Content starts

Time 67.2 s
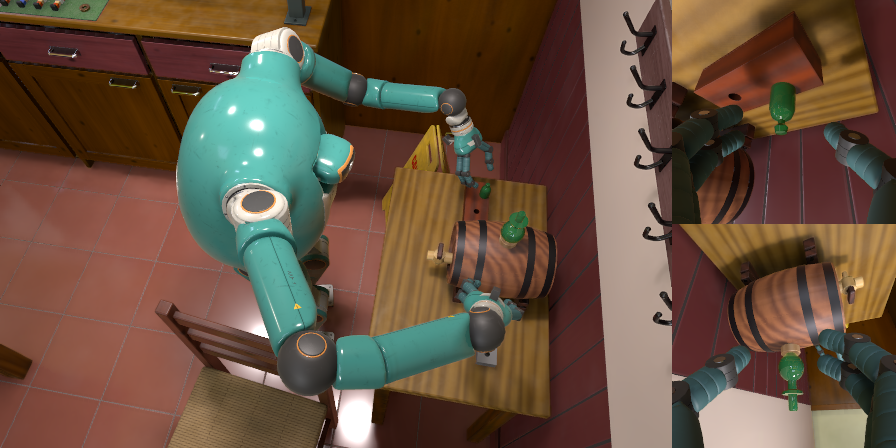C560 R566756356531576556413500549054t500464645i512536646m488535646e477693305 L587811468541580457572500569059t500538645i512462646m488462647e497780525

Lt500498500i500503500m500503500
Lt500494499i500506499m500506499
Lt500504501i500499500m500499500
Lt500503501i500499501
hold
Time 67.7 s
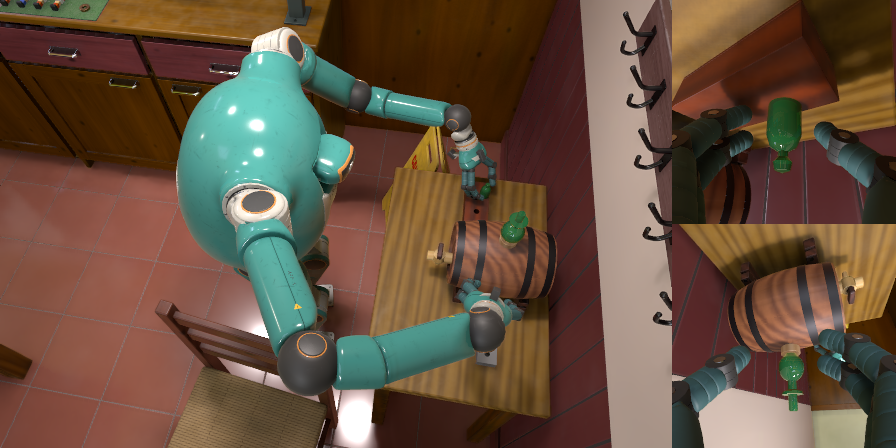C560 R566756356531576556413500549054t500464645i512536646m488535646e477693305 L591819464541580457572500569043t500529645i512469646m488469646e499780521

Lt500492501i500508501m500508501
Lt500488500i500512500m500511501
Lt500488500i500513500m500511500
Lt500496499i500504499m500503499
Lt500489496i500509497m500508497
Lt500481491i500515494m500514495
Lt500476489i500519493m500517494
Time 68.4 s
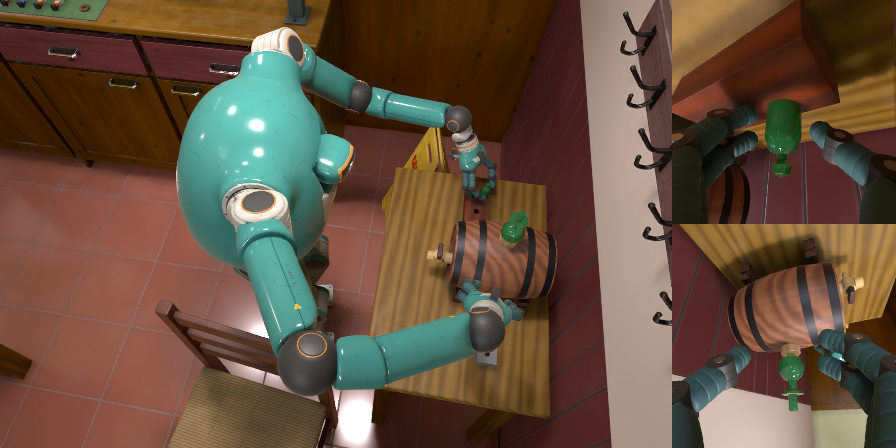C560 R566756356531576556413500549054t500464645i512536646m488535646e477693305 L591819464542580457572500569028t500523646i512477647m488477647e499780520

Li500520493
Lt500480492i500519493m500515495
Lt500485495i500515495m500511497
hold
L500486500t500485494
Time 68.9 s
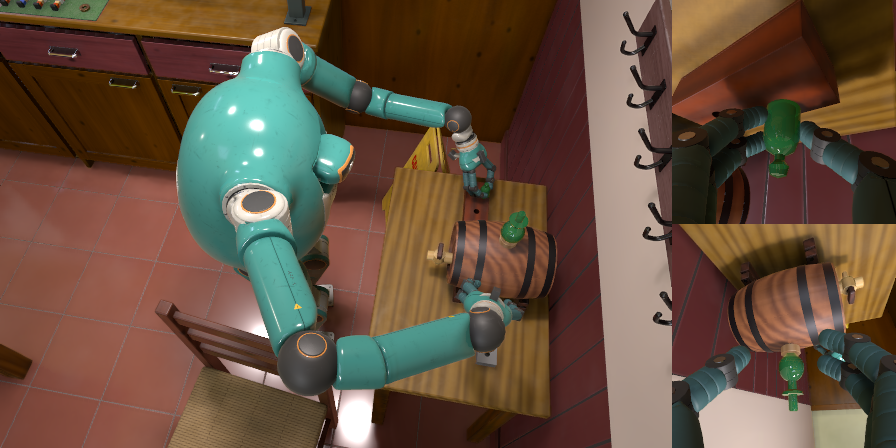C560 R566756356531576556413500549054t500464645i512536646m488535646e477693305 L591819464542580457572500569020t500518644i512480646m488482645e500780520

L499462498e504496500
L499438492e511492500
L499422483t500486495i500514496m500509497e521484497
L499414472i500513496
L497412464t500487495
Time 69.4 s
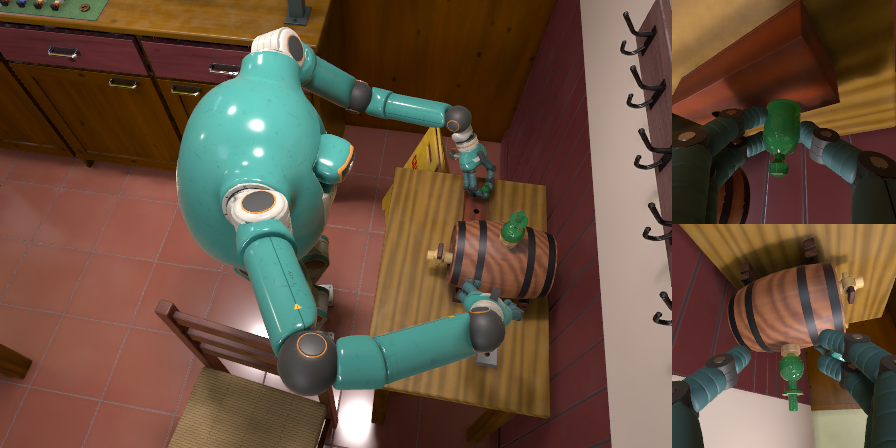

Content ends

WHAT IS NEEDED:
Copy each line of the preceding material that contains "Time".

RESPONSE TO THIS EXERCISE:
Time 67.2 s
Time 67.7 s
Time 68.4 s
Time 68.9 s
Time 69.4 s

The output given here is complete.